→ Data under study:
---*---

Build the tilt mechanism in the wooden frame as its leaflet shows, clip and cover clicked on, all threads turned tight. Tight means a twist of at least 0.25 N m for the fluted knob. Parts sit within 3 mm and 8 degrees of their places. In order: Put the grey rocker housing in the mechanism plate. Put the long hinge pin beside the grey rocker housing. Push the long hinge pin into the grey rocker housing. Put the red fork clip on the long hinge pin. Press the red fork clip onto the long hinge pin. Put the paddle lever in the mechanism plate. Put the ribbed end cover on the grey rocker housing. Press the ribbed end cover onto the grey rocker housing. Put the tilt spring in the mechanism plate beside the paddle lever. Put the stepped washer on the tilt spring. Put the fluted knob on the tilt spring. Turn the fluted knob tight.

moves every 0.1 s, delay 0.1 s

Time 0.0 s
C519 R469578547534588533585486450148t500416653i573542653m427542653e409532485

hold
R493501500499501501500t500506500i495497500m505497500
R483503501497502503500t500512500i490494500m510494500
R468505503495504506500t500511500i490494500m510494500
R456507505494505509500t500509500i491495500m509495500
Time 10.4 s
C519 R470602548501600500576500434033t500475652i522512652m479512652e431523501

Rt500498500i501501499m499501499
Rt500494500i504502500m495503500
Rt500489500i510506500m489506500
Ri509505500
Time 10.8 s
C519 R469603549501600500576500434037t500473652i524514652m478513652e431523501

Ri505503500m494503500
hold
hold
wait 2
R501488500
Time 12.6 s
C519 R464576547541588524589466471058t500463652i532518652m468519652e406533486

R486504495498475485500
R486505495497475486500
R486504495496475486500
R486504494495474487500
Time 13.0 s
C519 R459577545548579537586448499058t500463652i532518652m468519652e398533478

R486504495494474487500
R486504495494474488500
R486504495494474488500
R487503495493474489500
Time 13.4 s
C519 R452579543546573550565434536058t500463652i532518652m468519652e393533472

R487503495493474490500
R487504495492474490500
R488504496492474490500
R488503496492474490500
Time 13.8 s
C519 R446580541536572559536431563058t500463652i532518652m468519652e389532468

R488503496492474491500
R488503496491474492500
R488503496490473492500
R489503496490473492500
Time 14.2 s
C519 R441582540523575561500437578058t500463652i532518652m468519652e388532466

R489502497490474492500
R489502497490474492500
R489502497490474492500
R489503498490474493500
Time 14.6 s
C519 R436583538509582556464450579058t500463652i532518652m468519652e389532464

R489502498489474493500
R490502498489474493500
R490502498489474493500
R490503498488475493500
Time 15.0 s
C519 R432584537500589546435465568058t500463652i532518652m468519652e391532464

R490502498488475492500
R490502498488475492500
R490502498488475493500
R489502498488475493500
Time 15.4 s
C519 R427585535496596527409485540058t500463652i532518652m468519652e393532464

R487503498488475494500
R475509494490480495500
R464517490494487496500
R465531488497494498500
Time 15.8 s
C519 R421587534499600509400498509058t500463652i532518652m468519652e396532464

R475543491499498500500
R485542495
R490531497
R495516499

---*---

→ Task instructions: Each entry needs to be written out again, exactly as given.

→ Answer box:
Build the tilt mechanism in the wooden frame as its leaflet shows, clip and cover clicked on, all threads turned tight. Tight means a twist of at least 0.25 N m for the fluted knob. Parts sit within 3 mm and 8 degrees of their places. In order: Put the grey rocker housing in the mechanism plate. Put the long hinge pin beside the grey rocker housing. Push the long hinge pin into the grey rocker housing. Put the red fork clip on the long hinge pin. Press the red fork clip onto the long hinge pin. Put the paddle lever in the mechanism plate. Put the ribbed end cover on the grey rocker housing. Press the ribbed end cover onto the grey rocker housing. Put the tilt spring in the mechanism plate beside the paddle lever. Put the stepped washer on the tilt spring. Put the fluted knob on the tilt spring. Turn the fluted knob tight.

moves every 0.1 s, delay 0.1 s

Time 0.0 s
C519 R469578547534588533585486450148t500416653i573542653m427542653e409532485

hold
R493501500499501501500t500506500i495497500m505497500
R483503501497502503500t500512500i490494500m510494500
R468505503495504506500t500511500i490494500m510494500
R456507505494505509500t500509500i491495500m509495500
Time 10.4 s
C519 R470602548501600500576500434033t500475652i522512652m479512652e431523501

Rt500498500i501501499m499501499
Rt500494500i504502500m495503500
Rt500489500i510506500m489506500
Ri509505500
Time 10.8 s
C519 R469603549501600500576500434037t500473652i524514652m478513652e431523501

Ri505503500m494503500
hold
hold
wait 2
R501488500
Time 12.6 s
C519 R464576547541588524589466471058t500463652i532518652m468519652e406533486

R486504495498475485500
R486505495497475486500
R486504495496475486500
R486504494495474487500
Time 13.0 s
C519 R459577545548579537586448499058t500463652i532518652m468519652e398533478

R486504495494474487500
R486504495494474488500
R486504495494474488500
R487503495493474489500
Time 13.4 s
C519 R452579543546573550565434536058t500463652i532518652m468519652e393533472

R487503495493474490500
R487504495492474490500
R488504496492474490500
R488503496492474490500
Time 13.8 s
C519 R446580541536572559536431563058t500463652i532518652m468519652e389532468

R488503496492474491500
R488503496491474492500
R488503496490473492500
R489503496490473492500
Time 14.2 s
C519 R441582540523575561500437578058t500463652i532518652m468519652e388532466

R489502497490474492500
R489502497490474492500
R489502497490474492500
R489503498490474493500
Time 14.6 s
C519 R436583538509582556464450579058t500463652i532518652m468519652e389532464

R489502498489474493500
R490502498489474493500
R490502498489474493500
R490503498488475493500
Time 15.0 s
C519 R432584537500589546435465568058t500463652i532518652m468519652e391532464

R490502498488475492500
R490502498488475492500
R490502498488475493500
R489502498488475493500
Time 15.4 s
C519 R427585535496596527409485540058t500463652i532518652m468519652e393532464

R487503498488475494500
R475509494490480495500
R464517490494487496500
R465531488497494498500
Time 15.8 s
C519 R421587534499600509400498509058t500463652i532518652m468519652e396532464

R475543491499498500500
R485542495
R490531497
R495516499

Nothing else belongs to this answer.